マーケットコメントートランプ氏襲撃による影響を市場は精査中

投稿日: 2024年7月15日17時41分(JST)投稿. 詳細を読む JP Blog

・週末の事件を受けて米ドルに圧力
・米経済の見通しが厳しくなる中、パウエル議長は本日講演予定
・ビットコインは上昇、ゴールドも2,400ドル台を維持
・中国では本日「3中総会」開幕

トランプ氏への襲撃の影響を市場は消化中

市場は、週末の米大統領候補トランプ氏を巡る出来事を消化しており、本日は静かなスタートとなりました。ペンシルベニア州での共和党の集会でのトランプ氏襲撃は、米国の古い歴史の一部を呼び起こしました。この襲撃による11月の大統領選への影響については、多くの憶測が飛び交っており、一部のアナリストは、トランプ氏が2期目の大統領に選出される可能性が高まったと予想しています。

トランプ氏が再び大統領となる場合、関税を含む貿易において他国と関係が悪化する可能性もあり、その結果インフレ圧力が加速するかもしれません。原則的には、FRBとしては11月の大統領選まで、利下げに関する決定を先延ばしせざるを得なくなる可能性があることを意味します。本日は、パウエル議長とサンフランシスコ連銀デーリー総裁が講演する予定ですが、政治に関する発言をするとは考えにくいでしょう。その代わりに、特に9月での利下げ観測を高める結果となった先週の米CPI指数など、おそらく最近の軟調な米経済データに焦点を当てた内容となるかもしれません。

本日の経済カレンダーはニューヨーク連銀製造業景気指数の発表があり、それほど忙しくはありません。しかし今週は、明日の米小売売上高と水曜日の英CPI指数、そして、木曜日にはECBの金利政策会合と忙しくなりそうです。今週のECBの会合では、ラガルド総裁は今後の方針を約束するような状況を避ける可能性が高いことから、市場への影響は比較的低いと予想されています。ただし、9月での追加利下げは依然として織り込まれており、FRBがその1週間後に利下げに踏み切るのではと見られています。

トランプ氏襲撃後の市場の反応

ユーロ/ドルが金曜日の終値からの差を縮めて本日開場したことで、米ドルに圧力がかかっています。本日は日本の祝日で、アジアセッションは流動性が少ない状況となっています。先週日銀が円をサポートするべく実際に介入を行ったと市場が確信する中、ドル/円は、引き続き158円辺りで取引されています。
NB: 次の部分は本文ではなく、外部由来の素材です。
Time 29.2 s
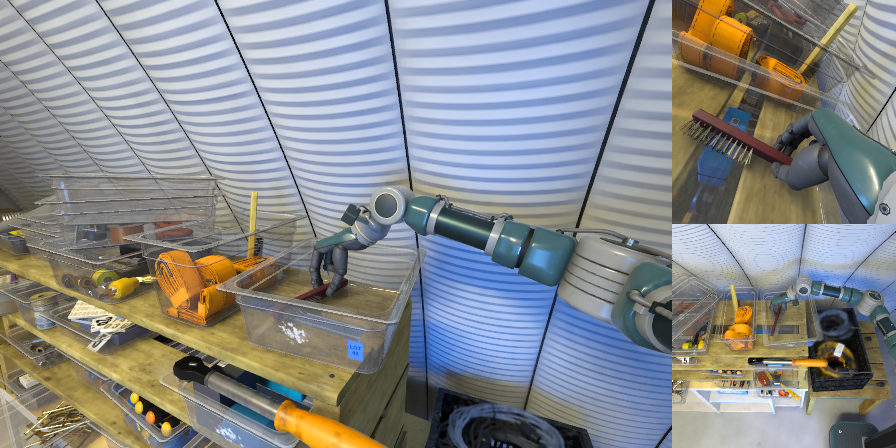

昨日のユーロ2024決勝でのイングランドの敗戦と、イングランド銀行のディングラ委員によるハト派的なコメントにもかかわらず、ポンドはユーロに対して上昇しています。ゴールドは、米ドルのパフォーマンスと、イスラエルとハマス間での停戦交渉に注目する中、引き続き2,400ドルを超えて取引されています。注目すべきは、ビットコインが最新の動向から最も恩恵を受けているようで、現在62,000ドルを突破して上昇しており、今月初めの調整を帳消しにしています。

中国経済の低調さ長引く

一方で、中国からの一連の経済データが本日発表となり、重要なことに、今年2四半期目のGDPが年間成長率4.7%と中国政府の目標である5%を下回り、小売売上高も前年比でわずか2%まで低下しました。特に小売売上高の低下は、住宅セクターの低迷によって個人の消費が制限される結果を反映しました。実際に、6月の住宅価格指数は、前年比4.5%の下落を示し、2015年7月以来の大幅な低下となりました。

本日15日から18日まで、中国共産党による第20期中央委員会第3回総会(3中総会)が開催されており、主な議題は需要の低迷に関する状況についてです。住宅セクターの動向も分析される可能性が高く、市場は本会議にて、さらなる支援策が発表されると予想しています。今年5月の住宅セクターを支援する取り組みが、まだ市場に影響を及ぼしていないことを鑑みると、政府の責任としては、早急に対応することであると言えそうです。